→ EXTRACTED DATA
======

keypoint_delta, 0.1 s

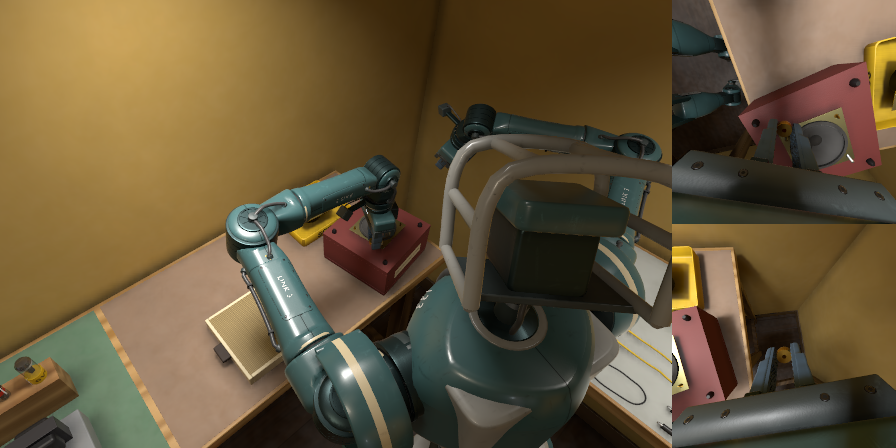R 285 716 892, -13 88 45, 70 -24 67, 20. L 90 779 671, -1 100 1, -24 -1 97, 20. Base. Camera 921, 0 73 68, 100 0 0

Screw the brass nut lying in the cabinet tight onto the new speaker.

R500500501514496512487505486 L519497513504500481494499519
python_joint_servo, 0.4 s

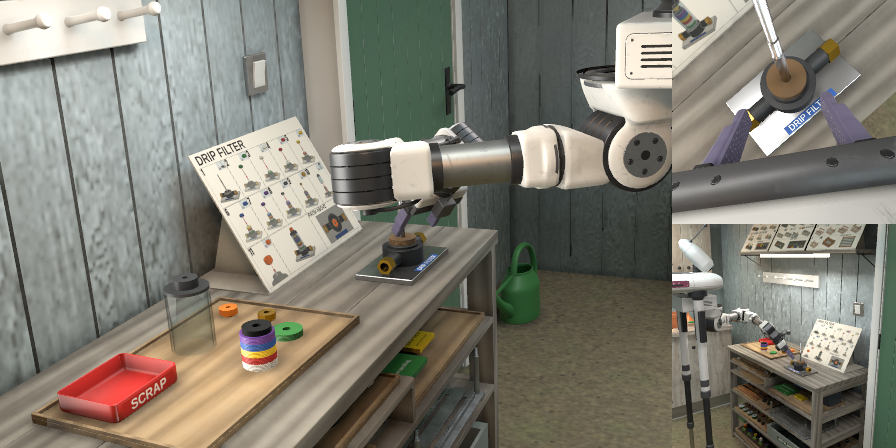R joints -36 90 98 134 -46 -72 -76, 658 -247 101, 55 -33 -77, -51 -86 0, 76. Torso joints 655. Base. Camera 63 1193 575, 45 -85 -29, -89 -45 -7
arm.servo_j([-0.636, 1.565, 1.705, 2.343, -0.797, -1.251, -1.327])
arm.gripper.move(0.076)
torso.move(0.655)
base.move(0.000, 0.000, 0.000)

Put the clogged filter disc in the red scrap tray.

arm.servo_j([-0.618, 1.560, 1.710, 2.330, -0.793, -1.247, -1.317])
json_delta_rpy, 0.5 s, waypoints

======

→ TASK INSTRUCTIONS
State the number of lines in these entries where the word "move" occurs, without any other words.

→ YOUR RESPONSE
3